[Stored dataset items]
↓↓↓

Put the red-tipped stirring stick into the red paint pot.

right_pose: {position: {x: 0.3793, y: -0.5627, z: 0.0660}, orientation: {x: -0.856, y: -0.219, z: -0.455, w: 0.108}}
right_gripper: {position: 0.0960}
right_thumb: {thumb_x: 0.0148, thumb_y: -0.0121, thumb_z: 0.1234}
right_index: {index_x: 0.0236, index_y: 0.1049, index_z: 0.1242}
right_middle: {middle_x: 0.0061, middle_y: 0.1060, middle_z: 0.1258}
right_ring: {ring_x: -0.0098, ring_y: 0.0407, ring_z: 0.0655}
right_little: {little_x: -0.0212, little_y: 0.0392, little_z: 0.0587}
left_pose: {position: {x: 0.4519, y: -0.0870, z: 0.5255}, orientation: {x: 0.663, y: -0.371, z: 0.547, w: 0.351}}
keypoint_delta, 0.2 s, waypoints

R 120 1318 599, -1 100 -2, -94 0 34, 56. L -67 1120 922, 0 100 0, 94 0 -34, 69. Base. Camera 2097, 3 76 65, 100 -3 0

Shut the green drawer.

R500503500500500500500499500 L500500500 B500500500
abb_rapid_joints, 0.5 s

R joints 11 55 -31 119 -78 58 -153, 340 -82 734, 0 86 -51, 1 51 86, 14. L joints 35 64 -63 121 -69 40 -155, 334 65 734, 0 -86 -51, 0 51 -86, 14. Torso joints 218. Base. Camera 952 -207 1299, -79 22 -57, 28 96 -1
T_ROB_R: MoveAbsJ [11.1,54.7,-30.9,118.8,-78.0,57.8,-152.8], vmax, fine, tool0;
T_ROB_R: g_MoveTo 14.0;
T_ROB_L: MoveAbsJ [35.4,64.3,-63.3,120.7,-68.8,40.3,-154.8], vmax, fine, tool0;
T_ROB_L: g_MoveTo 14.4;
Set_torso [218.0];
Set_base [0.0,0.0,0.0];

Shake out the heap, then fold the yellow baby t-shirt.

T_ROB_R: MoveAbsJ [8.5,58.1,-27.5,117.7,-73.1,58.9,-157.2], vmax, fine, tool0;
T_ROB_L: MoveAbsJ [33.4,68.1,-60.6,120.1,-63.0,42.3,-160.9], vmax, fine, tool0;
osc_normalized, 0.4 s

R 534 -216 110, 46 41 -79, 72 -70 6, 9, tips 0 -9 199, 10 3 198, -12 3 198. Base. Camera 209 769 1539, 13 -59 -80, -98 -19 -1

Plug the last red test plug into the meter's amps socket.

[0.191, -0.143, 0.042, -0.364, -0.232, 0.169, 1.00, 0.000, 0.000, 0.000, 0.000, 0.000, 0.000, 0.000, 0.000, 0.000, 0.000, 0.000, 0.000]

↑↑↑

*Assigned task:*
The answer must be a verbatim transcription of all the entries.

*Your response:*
Put the red-tipped stirring stick into the red paint pot.

right_pose: {position: {x: 0.3793, y: -0.5627, z: 0.0660}, orientation: {x: -0.856, y: -0.219, z: -0.455, w: 0.108}}
right_gripper: {position: 0.0960}
right_thumb: {thumb_x: 0.0148, thumb_y: -0.0121, thumb_z: 0.1234}
right_index: {index_x: 0.0236, index_y: 0.1049, index_z: 0.1242}
right_middle: {middle_x: 0.0061, middle_y: 0.1060, middle_z: 0.1258}
right_ring: {ring_x: -0.0098, ring_y: 0.0407, ring_z: 0.0655}
right_little: {little_x: -0.0212, little_y: 0.0392, little_z: 0.0587}
left_pose: {position: {x: 0.4519, y: -0.0870, z: 0.5255}, orientation: {x: 0.663, y: -0.371, z: 0.547, w: 0.351}}
keypoint_delta, 0.2 s, waypoints

R 120 1318 599, -1 100 -2, -94 0 34, 56. L -67 1120 922, 0 100 0, 94 0 -34, 69. Base. Camera 2097, 3 76 65, 100 -3 0

Shut the green drawer.

R500503500500500500500499500 L500500500 B500500500
abb_rapid_joints, 0.5 s

R joints 11 55 -31 119 -78 58 -153, 340 -82 734, 0 86 -51, 1 51 86, 14. L joints 35 64 -63 121 -69 40 -155, 334 65 734, 0 -86 -51, 0 51 -86, 14. Torso joints 218. Base. Camera 952 -207 1299, -79 22 -57, 28 96 -1
T_ROB_R: MoveAbsJ [11.1,54.7,-30.9,118.8,-78.0,57.8,-152.8], vmax, fine, tool0;
T_ROB_R: g_MoveTo 14.0;
T_ROB_L: MoveAbsJ [35.4,64.3,-63.3,120.7,-68.8,40.3,-154.8], vmax, fine, tool0;
T_ROB_L: g_MoveTo 14.4;
Set_torso [218.0];
Set_base [0.0,0.0,0.0];

Shake out the heap, then fold the yellow baby t-shirt.

T_ROB_R: MoveAbsJ [8.5,58.1,-27.5,117.7,-73.1,58.9,-157.2], vmax, fine, tool0;
T_ROB_L: MoveAbsJ [33.4,68.1,-60.6,120.1,-63.0,42.3,-160.9], vmax, fine, tool0;
osc_normalized, 0.4 s

R 534 -216 110, 46 41 -79, 72 -70 6, 9, tips 0 -9 199, 10 3 198, -12 3 198. Base. Camera 209 769 1539, 13 -59 -80, -98 -19 -1

Plug the last red test plug into the meter's amps socket.

[0.191, -0.143, 0.042, -0.364, -0.232, 0.169, 1.00, 0.000, 0.000, 0.000, 0.000, 0.000, 0.000, 0.000, 0.000, 0.000, 0.000, 0.000, 0.000]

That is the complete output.